Baseless murder of innocent people, for being who they are, whether Jews or Azerbaijanis, does not go well with my inner being. I find it to be totally obnoxiously deplorable.
Meeting with Durdane and hearing story of survival, not only enacts in me my deepest empathy, but also causes an outrage to move through my veins.
That night of February 25th, 1992, as Durdane, then a 20-year-old girl, was trying to flee into the forest to escape the advancing army, she was captured and tortured by the Armenian soldiers for endless days. Her only crime was that she was an Azerbaijani living in a land that Armenia wanted to claim to be its own at all cost.
“I can still feel their hands as they grabbed my arm and separated me from my brother. My body is a testimony to the way the baton repeatedly struck me. I shiver when I dare think about the cold night, how the wind and snow worked hand in hand with my captors to further agonize me. It has been 28 years since I was subjected to those horrors during the Khojaly Massacre, and all has remained vivid as if it happened the night before,” Durdane recalls the umpteen time one of many details of her ordeal.
The Outcome of Survival
Over the years Durdane went through a repeated spine surgeries that was badly damaged during her torture in captivity.

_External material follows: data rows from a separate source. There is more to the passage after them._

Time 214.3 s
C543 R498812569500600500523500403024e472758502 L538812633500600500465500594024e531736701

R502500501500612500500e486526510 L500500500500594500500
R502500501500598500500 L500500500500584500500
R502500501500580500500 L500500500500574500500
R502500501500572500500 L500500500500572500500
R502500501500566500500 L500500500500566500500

For many years Durdane buried the horror she faced deep in her memory. She thought that opening up to tell her trials and tribulations story would reopen the mental wounds, the only remaining attestation after the physical bruises paled away. Several years ago, while surfing Facebook, Durdane came across an article about an Armenian who was receiving an award. She recognized him and it hit her hard. It was as if she was back in that barn in 1992. The man who was receiving the award none other than the very same soldier who had ordered Durdane’s countless beatings when she was his captive. After seeing this post, she decided that the time has come to speak out, to tell her story, to offload the pain.

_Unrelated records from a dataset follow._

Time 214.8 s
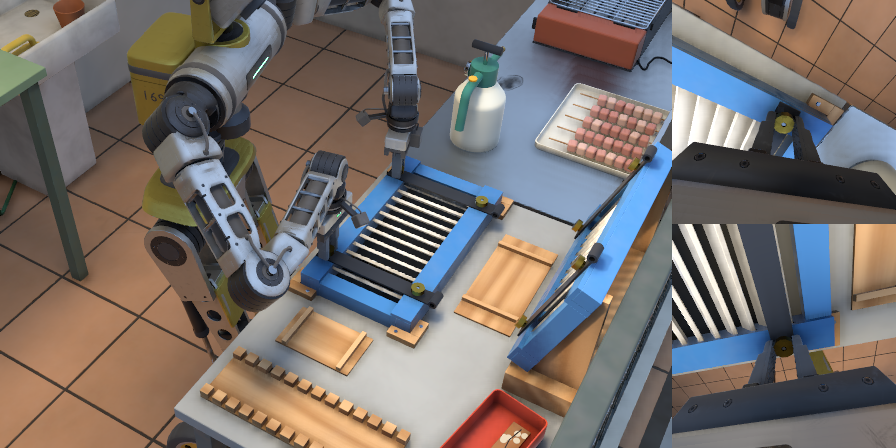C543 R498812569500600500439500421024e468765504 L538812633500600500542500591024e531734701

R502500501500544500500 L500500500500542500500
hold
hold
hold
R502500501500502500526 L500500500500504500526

“We often hear the saying, ‘Never Again,’ when discussing the Holocaust. The same saying applies to the Khojaly Massacre. I believe that humanity could be better off if survivors like me tell their stories of survival,” Durdane sums up her hope for a better future.
Telling Her Story
Durdane has been traveling the world sharing her story, just as some of the Holocaust’s survivors who managed to open up tell their survival story.
The Los Angeles-produced documentary “Running From the Darkness,” featuring Khojaly survivors, provides first-hand accounts of what happened that dark and cold night in Khojaly.
Early 2020 the book ‘Eight Days In Armenian Captivity: Memories of a Girl from Khojaly,’ by Durdana Aghayeva, a written testimony of nightmarish past, was published.
The Jewish people, who have gone through centuries of persecution and carnage, understand Durdane well. Azerbaijan’s Consulate General in Los Angeles invited Durdane and several other survivors who met with the Los Angeles Jewish community and shared their testimony about the Khojaly Massacre and other events they experienced when the Armenian forces took on the Azerbaijanis of Nagorno-Karabakh.
We all hope that the mounting international pressure on Armenia will bring about a peaceful resolution, and Durdane and other survivors will be able to finally return home.
In the meantime, with our heads down, we commemorate the 28th anniversary of the Khojaly Massacre.